This characterization is a little confusing to me: all of these approaches (ARC / Guaranteed Safe AI / Debate) involve identifying problems, and, if possible, solving/mitigating them.
To the extent that the problems can be solved, then the approach contributes to [building safe AI systems]; to the extent that they cannot be solved, the approach contributes to [clarifying that we don't have a solution].

The reason I prefer GSA / ARC is that I expect these approaches to notice more fundamental problems. I then largely expect them to contribute to [clarifying that we don't have a solution], since solving the problems probably won't be practical, and they'll realize that the AI systems they could build won't be safe-with-high-probability.

I expect scalable oversight (alone) to notice a smaller set of less fundamental problems - which I expect to be easier to fix/mitigate. I expect the impact to be [building plausibly-safe AI systems that aren't safe (in any robustly scalable sense)].
Of course I may be wrong, if the fundamental problems I believe exist are mirages (very surprising to me) - or if the indirect [help with alignment research] approach turns out to be more effective than I expect (fairly surprising, but I certainly don't want to dismiss this).

I do still agree that there's a significant difference in that GSA/ARC are taking a worst-case-assumptions approach - so in principle they could be too conservative. In practice, I think the worst-case-assumption approach is the principled way to do things given our lack of understanding.

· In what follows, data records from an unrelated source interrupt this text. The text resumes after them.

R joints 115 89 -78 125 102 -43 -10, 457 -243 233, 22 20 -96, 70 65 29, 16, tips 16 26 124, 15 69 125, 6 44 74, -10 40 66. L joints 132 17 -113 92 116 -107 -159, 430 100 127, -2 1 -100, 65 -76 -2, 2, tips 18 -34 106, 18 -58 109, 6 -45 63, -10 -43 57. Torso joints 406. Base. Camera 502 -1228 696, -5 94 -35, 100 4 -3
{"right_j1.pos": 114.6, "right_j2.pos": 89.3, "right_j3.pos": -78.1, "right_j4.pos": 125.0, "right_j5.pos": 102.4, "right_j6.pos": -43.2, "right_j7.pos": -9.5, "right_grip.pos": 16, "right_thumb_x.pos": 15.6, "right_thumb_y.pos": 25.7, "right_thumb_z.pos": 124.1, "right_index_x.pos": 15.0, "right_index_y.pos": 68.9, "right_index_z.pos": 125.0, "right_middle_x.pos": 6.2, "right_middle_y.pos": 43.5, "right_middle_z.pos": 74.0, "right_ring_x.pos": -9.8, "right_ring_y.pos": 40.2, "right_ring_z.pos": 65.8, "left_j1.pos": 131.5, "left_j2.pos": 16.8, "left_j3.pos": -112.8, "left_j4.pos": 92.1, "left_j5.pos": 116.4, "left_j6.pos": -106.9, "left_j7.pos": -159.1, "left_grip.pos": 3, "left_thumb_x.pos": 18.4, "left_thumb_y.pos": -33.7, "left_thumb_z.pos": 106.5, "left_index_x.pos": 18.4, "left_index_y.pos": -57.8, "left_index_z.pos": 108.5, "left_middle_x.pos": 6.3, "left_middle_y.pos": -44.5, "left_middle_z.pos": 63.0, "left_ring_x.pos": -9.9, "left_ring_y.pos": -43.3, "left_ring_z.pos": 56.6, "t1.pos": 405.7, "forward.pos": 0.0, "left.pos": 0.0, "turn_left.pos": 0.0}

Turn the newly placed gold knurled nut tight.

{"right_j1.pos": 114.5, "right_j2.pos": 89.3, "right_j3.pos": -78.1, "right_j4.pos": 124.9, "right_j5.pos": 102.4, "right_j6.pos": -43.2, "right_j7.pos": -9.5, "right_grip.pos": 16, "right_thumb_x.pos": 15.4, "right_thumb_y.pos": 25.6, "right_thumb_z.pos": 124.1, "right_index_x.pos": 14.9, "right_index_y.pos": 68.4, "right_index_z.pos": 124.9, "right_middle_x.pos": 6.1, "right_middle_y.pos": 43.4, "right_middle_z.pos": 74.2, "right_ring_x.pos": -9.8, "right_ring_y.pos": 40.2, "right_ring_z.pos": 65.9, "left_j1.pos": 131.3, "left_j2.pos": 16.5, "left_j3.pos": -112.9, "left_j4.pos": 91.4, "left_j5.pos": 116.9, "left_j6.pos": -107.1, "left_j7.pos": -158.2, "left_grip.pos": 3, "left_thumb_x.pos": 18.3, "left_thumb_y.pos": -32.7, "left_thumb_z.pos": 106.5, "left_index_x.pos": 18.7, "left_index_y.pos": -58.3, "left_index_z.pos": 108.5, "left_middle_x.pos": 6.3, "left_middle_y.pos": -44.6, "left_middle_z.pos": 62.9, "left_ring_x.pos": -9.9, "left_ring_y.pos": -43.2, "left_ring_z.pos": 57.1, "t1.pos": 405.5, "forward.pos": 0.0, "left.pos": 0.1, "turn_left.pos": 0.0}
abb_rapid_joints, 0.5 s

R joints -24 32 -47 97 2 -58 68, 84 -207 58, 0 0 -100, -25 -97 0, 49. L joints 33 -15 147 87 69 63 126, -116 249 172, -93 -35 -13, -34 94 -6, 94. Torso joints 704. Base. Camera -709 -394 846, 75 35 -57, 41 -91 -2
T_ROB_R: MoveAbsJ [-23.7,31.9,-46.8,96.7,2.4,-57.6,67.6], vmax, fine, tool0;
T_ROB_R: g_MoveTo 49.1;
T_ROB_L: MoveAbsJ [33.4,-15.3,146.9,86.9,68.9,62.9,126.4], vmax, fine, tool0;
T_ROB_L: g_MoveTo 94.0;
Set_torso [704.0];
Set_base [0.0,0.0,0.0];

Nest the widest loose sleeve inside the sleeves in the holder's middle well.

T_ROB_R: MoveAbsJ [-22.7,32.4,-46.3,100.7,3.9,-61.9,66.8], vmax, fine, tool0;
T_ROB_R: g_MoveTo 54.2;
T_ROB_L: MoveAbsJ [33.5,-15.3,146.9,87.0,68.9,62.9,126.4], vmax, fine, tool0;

I think [resolving the existence of this uncertainty is] an important issue to notice when considering research directions

Why? It doesn't seem especially action guiding, if we've agreed that it's not high value to try to resolve the uncertainty (which is what I take away from your (1)).

(it's not obvious to me that it's not high value to try to resolve this uncertainty, but it's plausible based on your prior comments on this issue, and I'm stipulating that here)

Here I meant that it's important to notice that:

  • The uncertainty exists and is important. (even though resolving it may be impractical)
  • The fact that you've been paying little attention to it does not imply that either:
    • Your current estimate is accurate.
    • If your estimate changed, that wouldn't be highly significant.

I'm saying that, unless people think carefully and deliberately about this, the mind will tend to conclude [my current estimate is pretty accurate] and/or [this variable changing wouldn't be highly significant] - both of which may be false.
To the extent that these are believed, they're likely to impact other beliefs that are decision-relevant. (e.g. believing that my estimate of x is accurate tells me something about the character of x and my understanding of it)

Not going to respond to everything, sorry, but a few notes:

It fits the pattern of [lower perceived risk] --> [actions that increase risk].

My claim is that for the things you call "actions that increase risk" that I call "opportunity cost", this causal arrow is very weak, and so you shouldn't think of it as risk compensation.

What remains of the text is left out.